Baca has played a key role in advancing equity issues, he previously facilitated cultural competency courses for medical school students at the UNM School of Medicine and developed a course on Advancing Health Equity for the university’s Master of Public Health program.

New board member Kutinac plans to lend his expertise of community health and health care to the CHI board.

John E. Kutinac

Currently employed as the NMDOH Southwest Region Health Promotion Program Manager where he leads a team of Health Promotion Specialists in the region, and he is also supply coordinator the pandemic response for the region.

Speaking while transporting supplies for the COVID-19 response, Kutinac looks forward to addressing the social determinates of health to “create a stronger New Mexico with health and wellness for all.”

“As the public health institute, CHI has their finger on the pulse of New Mexico on health and health policy,” Kutinac said of why he chose to join the board.
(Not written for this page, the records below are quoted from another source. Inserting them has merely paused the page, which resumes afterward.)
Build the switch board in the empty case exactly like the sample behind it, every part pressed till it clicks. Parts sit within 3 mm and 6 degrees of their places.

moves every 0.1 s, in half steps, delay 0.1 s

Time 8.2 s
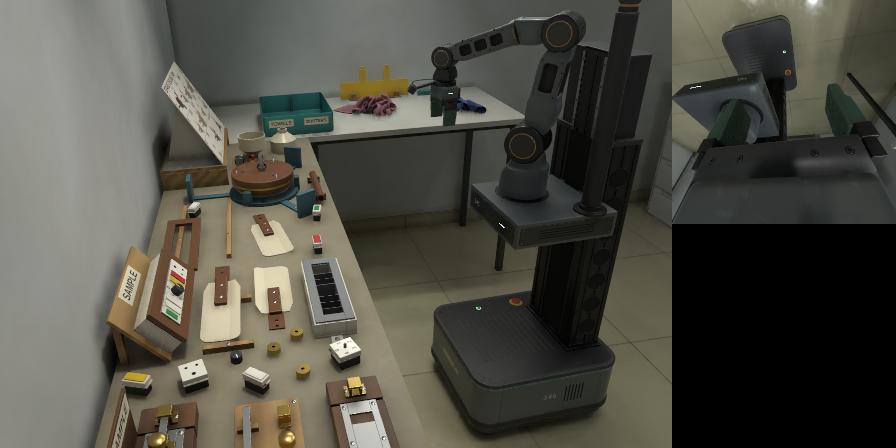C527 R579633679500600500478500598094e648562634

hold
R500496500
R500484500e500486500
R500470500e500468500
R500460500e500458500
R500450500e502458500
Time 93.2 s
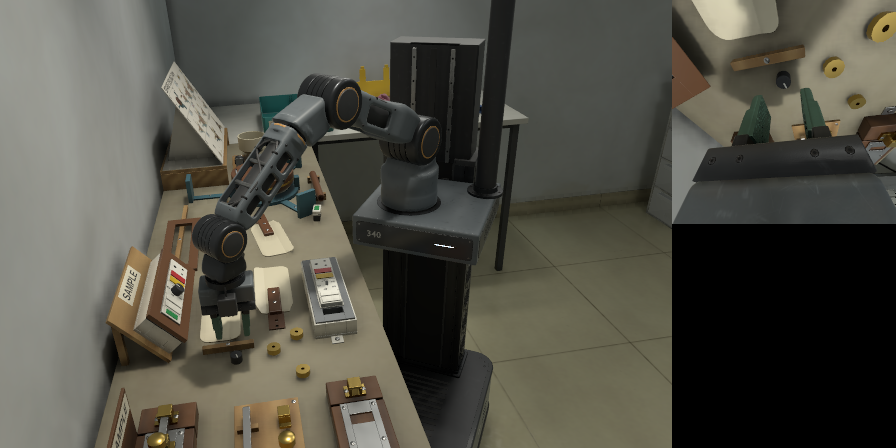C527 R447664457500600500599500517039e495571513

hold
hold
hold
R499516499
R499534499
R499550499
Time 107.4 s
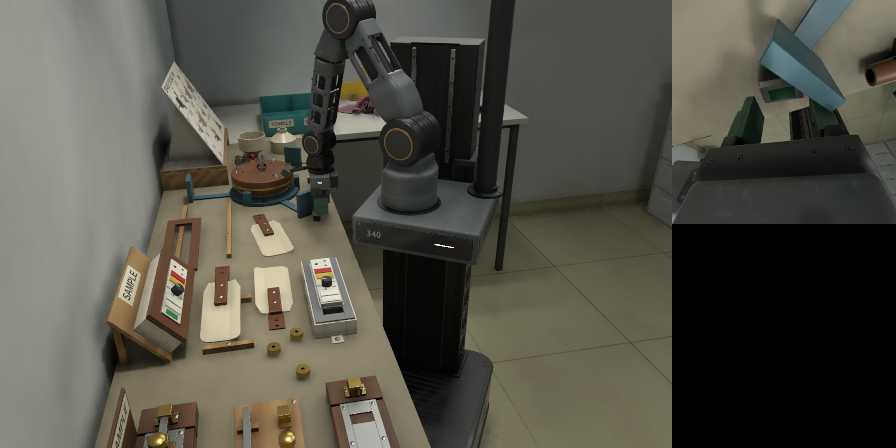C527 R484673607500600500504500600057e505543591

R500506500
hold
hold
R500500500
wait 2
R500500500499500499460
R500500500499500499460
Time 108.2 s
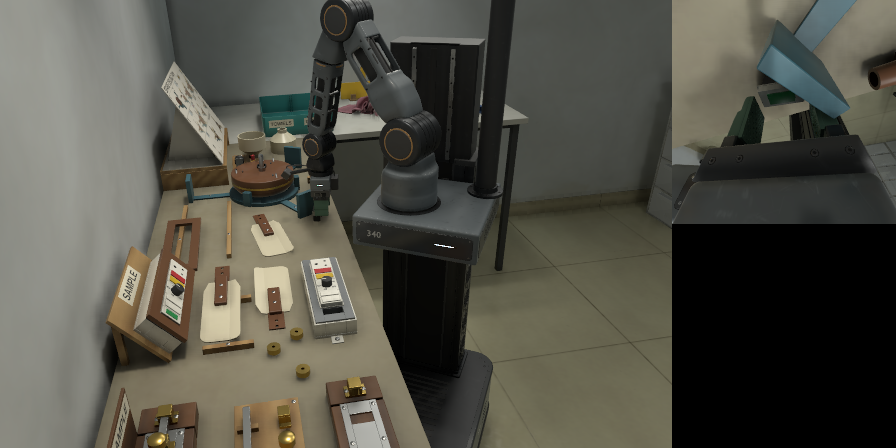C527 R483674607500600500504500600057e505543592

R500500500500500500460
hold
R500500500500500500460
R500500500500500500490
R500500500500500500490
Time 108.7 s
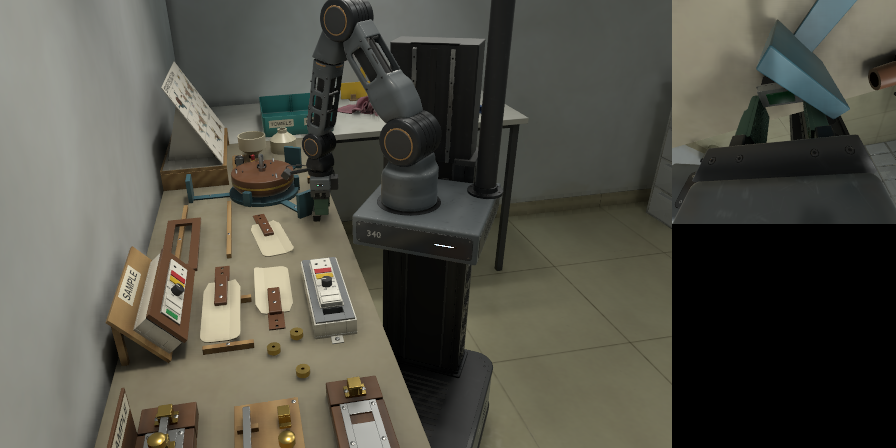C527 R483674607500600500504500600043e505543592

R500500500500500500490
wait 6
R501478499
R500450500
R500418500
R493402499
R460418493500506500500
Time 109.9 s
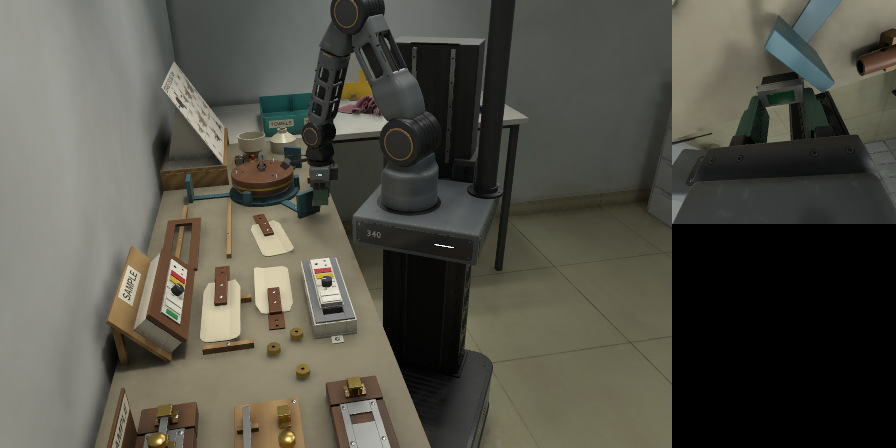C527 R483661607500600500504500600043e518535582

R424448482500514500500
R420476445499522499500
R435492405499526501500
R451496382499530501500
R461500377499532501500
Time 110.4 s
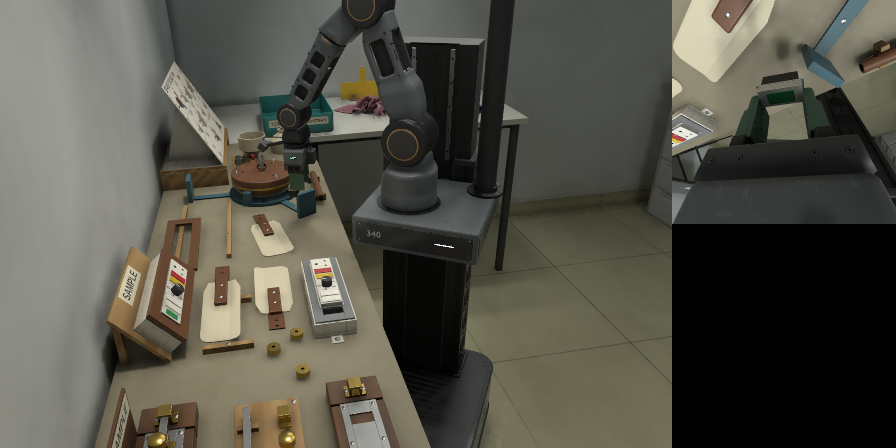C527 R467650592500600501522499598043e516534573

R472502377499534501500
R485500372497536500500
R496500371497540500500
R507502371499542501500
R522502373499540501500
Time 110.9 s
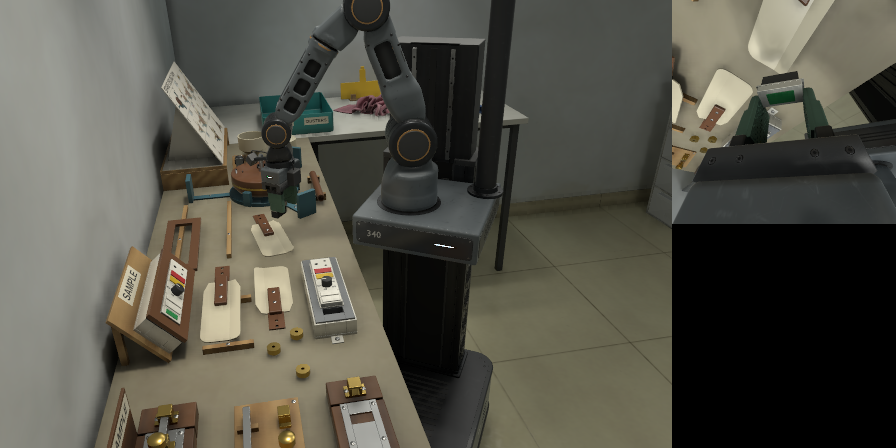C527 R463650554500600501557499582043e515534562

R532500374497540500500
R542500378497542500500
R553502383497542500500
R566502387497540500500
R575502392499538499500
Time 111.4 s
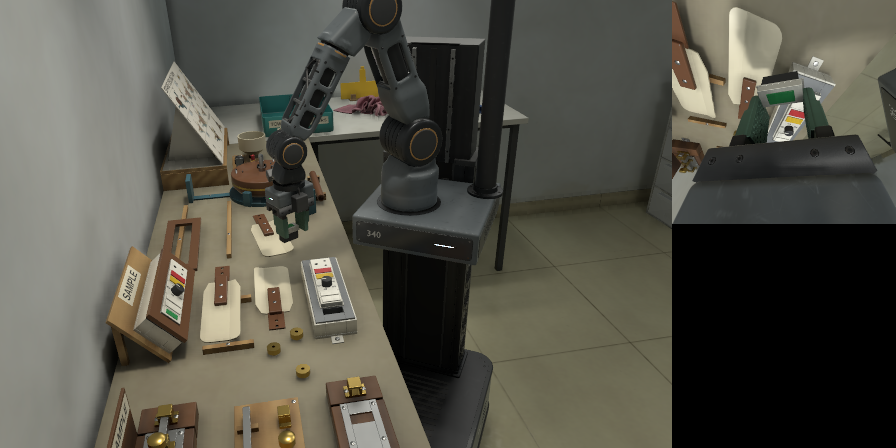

Kutinac has served for over a decade on the CHI advisory board for the New Mexico Southern Area Health Education Center, which covers the state’s 13 southern counties with health care continuing education and opportunities for professionals and community members.

Previously, Kutinac worked with Memorial Medical Center in Las Cruces on their medical residency program and has seen the need to further develop medical residency programs to fill the health care gap which daily impacts the lives of resident, much less during a pandemic. 

“We have to look at the structures in place that support health. Older patients in Grant county are a prime example of the difficulties rural seniors face. To access specialty health care, they need to travel to Las Cruces or Albuquerque, or El Paso, Texas, then the question becomes how are you going to get there and the cost associated with it,” said Kutinac of the larger systemic issues of rural health care access with which the state grapples.

Kutinac sums up the issue, “It’s not just let’s get them [rural seniors] health care, but it’s a matter of how and from a physician standpoint recruiting more isn’t always the option, and professionals have to buy-in to living in a rural area.”

Retaining physicians in rural communities can be a problem, but studies have shown rural residents who pursue a medical degree tend to return to the rural areas to practice their profession. CHI has worked diligently to promote health professions to rural students and guide them through the ins-and-outs of the process of seeking medical degrees.

“Growing our own health care professionals makes sense and I’m so excited to be part of those efforts,” said Kutinac. “We can build collaboration, and I hope to bring that big picture to the board.”

Kutinac added, “New Mexico might not have all the money in the world, but we have a whole lot of committed people to do great things!”